With flash flooding events becoming more and more frequent each year, it is definitely worth considering having water management systems incorporated in to your garden design.

If you have ever attached a water butt to a downpipe from your house roof and monitored how quickly it can fill during an average rainstorm, you will know the shear quantities involved. I have a water butt in my garden, which can capture 250 Litres of water in approximately 15 minutes during a heavy downpour, from one downpipe. If you multiply this up by the number of downpipes you have on your house, greenhouse, garden shed and garage, the sheer quantity of water entering your drains in a very short period of time is shocking. No wonder flash flooding can occur, particularly with so many gardens, driveways etc. being covered in in impermeable hard landscaping.

However, much can be done to both slow down the rate of flow and utilise the water collected within the garden setting, using clever and attractive water management design solutions.

The use of rain chains instead of downpipes and storm planters at the base of downpipes or chains can slow down the rate of flow. These planters are usually constructed at the base of the downpipe and are filled with layers of stone and gravel with topsoil and a variety of plants suited to growing in wet and dry conditions including temporary flooding. Water falling on to the vegetation from the downpipe, runs off on to the soil below and filters down through the layers of gravel and stone. An outlet at the top of the planter allows collected water to flow out once the planter is full. This water can then be allowed to flow in to another water feature, be allowed to enter in to the standard drainage network or infiltrate in to the ground below, if it is a suitable free draining soil type.

The rate of water flowing through the planter is reduced dramatically as it infiltrates through the soil and gravel layers. Water is also lost to evapotranspiration from the plants and soil surface.
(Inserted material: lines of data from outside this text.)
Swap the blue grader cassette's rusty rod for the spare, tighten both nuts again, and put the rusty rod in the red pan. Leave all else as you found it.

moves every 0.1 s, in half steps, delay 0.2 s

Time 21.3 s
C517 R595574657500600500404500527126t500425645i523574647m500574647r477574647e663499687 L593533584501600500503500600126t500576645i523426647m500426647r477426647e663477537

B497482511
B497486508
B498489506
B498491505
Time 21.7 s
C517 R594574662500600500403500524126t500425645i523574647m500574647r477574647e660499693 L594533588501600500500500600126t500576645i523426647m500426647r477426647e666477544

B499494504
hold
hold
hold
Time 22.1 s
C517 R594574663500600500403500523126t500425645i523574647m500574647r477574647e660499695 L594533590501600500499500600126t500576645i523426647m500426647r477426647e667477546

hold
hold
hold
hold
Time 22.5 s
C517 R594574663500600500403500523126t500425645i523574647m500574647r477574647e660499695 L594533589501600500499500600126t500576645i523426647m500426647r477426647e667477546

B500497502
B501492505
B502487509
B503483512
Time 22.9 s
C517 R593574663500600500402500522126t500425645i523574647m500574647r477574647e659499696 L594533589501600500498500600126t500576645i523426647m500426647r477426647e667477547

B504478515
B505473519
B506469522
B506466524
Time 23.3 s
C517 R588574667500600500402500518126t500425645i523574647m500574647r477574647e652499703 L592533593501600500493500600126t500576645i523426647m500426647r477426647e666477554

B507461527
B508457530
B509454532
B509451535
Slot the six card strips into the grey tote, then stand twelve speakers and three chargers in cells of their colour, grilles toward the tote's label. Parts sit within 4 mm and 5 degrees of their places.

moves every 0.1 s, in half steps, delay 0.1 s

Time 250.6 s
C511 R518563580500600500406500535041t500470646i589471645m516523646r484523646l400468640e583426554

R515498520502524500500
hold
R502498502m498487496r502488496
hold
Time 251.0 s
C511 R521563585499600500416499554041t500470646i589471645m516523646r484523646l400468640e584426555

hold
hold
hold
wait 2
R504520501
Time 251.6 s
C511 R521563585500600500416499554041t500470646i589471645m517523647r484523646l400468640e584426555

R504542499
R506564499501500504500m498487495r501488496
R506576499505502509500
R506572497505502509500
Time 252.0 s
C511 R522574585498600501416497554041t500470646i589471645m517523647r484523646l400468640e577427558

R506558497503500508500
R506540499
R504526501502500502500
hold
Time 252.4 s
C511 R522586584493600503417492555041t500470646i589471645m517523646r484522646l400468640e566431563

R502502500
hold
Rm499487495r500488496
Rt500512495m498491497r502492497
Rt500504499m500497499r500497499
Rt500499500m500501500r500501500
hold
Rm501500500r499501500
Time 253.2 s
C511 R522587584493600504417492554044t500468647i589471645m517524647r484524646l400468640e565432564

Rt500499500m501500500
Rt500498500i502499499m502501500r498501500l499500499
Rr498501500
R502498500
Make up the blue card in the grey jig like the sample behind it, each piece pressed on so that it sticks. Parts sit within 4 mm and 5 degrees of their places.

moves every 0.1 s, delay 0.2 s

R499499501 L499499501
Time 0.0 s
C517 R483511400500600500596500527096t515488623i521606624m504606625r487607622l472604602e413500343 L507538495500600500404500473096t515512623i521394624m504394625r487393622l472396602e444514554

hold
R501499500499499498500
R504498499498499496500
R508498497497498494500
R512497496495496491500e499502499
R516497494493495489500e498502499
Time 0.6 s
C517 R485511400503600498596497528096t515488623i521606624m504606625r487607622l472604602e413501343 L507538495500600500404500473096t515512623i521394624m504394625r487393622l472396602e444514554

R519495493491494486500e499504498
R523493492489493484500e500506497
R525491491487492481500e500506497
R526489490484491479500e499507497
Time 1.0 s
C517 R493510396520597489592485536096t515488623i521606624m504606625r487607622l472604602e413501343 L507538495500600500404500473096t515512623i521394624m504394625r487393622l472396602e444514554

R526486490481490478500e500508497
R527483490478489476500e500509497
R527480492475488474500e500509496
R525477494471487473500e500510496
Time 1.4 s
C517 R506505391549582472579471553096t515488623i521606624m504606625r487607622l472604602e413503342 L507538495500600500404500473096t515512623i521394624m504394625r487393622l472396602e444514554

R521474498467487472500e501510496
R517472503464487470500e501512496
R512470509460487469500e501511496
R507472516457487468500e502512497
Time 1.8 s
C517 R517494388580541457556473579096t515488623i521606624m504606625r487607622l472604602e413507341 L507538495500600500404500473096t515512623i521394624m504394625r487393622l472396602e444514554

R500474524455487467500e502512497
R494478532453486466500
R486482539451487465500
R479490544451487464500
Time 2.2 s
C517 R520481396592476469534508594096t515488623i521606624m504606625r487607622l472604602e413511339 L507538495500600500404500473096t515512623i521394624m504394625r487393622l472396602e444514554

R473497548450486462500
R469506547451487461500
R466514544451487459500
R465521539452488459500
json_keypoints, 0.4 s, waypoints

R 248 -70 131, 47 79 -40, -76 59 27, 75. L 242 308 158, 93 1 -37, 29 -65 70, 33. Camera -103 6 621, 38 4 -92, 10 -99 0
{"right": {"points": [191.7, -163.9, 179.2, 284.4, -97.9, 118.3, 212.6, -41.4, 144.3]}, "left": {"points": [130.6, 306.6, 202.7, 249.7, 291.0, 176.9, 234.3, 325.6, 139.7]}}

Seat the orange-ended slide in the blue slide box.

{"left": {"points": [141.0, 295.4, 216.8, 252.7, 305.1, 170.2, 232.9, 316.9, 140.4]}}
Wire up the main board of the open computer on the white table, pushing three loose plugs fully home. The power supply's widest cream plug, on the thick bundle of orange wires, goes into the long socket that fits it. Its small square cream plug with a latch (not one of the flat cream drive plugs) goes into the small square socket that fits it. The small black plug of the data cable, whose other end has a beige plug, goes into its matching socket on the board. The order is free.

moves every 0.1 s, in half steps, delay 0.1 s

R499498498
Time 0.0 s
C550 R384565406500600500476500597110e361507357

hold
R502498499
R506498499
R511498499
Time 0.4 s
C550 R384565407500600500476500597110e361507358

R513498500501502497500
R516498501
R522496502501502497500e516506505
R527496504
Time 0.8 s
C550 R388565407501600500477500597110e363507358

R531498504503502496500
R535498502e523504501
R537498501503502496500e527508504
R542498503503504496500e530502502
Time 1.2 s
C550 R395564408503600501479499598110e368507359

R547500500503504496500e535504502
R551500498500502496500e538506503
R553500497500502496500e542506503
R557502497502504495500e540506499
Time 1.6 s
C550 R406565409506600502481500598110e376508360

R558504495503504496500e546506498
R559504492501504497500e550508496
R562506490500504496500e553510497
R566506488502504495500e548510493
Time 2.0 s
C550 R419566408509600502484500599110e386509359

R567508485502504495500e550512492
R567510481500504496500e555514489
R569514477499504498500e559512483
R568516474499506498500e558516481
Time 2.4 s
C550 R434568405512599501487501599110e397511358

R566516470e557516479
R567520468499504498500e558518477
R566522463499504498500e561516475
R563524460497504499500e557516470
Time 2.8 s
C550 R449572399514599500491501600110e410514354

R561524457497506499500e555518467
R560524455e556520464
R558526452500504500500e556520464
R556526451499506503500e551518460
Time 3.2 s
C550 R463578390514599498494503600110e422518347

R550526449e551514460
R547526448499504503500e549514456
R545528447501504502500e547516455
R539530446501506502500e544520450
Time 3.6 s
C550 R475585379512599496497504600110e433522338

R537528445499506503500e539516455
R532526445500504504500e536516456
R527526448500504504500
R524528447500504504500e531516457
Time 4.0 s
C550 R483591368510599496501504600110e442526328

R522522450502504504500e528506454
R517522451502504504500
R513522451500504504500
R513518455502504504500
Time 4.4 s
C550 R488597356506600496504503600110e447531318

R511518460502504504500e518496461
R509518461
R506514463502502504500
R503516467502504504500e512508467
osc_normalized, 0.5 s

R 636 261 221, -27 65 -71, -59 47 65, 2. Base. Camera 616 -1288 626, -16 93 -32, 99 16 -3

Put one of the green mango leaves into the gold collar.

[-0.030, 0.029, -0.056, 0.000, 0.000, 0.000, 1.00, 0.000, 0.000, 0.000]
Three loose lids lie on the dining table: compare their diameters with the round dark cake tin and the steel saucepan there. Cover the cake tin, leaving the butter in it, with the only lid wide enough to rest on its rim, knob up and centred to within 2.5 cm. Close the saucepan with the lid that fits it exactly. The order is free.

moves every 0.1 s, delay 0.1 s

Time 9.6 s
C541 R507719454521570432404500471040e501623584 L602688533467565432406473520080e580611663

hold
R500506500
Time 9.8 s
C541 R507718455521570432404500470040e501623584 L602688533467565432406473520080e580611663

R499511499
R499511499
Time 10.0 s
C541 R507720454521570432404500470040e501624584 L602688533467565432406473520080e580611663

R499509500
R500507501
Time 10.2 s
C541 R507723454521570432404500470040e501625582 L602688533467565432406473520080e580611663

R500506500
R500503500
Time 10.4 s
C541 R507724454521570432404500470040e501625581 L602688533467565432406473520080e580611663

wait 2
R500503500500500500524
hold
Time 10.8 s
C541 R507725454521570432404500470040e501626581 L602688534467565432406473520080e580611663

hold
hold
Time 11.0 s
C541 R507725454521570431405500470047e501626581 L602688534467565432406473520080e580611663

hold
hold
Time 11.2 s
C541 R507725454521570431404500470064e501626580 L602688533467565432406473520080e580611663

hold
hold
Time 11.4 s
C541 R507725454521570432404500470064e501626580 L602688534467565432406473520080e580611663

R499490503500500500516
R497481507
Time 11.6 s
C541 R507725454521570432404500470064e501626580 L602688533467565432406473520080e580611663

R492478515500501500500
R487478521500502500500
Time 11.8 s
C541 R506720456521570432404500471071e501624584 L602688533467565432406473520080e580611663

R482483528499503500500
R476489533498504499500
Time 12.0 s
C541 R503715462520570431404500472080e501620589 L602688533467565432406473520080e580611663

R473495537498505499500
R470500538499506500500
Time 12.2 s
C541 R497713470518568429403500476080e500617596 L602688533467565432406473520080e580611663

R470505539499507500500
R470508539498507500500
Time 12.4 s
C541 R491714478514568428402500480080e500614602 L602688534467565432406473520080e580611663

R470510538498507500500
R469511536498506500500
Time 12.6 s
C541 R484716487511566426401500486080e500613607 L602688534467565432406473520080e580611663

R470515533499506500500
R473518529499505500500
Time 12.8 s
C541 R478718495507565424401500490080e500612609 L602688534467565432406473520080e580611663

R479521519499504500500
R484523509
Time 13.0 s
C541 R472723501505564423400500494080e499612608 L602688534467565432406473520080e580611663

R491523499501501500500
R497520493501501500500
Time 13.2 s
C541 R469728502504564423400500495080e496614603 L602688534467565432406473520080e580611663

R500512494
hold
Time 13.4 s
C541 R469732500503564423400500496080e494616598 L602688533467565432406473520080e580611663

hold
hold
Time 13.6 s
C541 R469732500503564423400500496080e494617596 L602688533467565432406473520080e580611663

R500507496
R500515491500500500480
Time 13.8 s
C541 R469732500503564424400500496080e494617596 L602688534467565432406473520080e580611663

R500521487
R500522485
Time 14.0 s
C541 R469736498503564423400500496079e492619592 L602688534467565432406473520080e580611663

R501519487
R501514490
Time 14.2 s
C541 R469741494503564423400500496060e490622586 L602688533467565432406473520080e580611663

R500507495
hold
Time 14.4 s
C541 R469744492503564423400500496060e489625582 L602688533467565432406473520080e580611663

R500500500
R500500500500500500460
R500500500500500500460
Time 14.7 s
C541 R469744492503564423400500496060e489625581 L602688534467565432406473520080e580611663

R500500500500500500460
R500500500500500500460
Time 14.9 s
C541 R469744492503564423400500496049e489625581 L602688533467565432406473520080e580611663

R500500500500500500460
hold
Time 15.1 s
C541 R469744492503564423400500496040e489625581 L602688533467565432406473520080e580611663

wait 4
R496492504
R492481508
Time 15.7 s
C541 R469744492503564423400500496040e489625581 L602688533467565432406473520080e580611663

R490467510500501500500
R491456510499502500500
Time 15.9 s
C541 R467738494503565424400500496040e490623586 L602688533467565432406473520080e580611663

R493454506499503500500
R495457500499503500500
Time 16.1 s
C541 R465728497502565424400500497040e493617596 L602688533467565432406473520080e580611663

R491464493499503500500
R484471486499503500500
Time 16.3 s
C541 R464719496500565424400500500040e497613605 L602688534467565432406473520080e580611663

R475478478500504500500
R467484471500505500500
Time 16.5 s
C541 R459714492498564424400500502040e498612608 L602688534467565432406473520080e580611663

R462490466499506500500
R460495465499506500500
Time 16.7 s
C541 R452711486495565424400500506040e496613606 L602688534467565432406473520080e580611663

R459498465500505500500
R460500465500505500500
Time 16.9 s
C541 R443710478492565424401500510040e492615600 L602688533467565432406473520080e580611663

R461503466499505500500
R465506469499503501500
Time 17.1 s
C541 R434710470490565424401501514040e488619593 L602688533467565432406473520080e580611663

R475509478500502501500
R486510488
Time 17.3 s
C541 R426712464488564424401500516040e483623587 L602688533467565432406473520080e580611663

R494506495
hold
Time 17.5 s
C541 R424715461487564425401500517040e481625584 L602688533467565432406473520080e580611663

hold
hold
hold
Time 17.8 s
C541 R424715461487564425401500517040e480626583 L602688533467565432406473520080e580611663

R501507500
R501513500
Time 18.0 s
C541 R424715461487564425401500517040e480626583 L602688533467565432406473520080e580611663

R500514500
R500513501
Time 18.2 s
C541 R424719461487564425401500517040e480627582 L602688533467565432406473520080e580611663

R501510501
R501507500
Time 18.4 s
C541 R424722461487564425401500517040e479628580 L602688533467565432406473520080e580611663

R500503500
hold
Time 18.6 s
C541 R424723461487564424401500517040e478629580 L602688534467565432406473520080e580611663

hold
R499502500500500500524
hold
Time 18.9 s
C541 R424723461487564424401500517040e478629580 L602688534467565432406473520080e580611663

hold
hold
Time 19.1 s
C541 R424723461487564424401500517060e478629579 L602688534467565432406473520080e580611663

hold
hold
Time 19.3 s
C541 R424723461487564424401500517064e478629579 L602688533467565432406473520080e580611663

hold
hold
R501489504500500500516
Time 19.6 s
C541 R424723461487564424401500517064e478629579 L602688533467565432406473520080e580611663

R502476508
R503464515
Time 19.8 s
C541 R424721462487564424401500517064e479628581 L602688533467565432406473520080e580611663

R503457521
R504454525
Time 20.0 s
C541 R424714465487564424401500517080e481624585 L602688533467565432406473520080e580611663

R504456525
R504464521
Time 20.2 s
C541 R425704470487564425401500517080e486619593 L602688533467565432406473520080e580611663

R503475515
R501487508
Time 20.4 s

Rainwater run off can also be stored in tanks (usually stored underground) for later use. Being used in the house for all non-drinkable needs, such as toilet flushing, washing machines and garden watering.

Rainwater run off can also be used to create a ‘rain garden’, with a series of rills, swales leading to a retention and infiltration pond. The definition of a ‘rain garden’ is where environmental benefits and aesthetic consideration bring purpose and individuality to a garden or landscape. They follow the principle of the natural water cycle by using landscape to slow down the rate at which water is lost to the public drainage system.

Using a porous or permeable paving on driveways and other hard landscape areas also helps to reduce the amount of surface water pouring off these surfaces directly in to the drainage system or causing flooding.

Green or sedum roofs on sheds, garden buildings and where possible on house roofs, also helps to reduce the rate of rainwater run off. Vegetation and it’s substrate acting in a similar way to the storm planters, by absorbing water. Once saturation has been reached, excess water is released more slowly in to downpipes and drainage system (if not being used elsewhere). Evapotranspiration from the planted surface also helps to remove water.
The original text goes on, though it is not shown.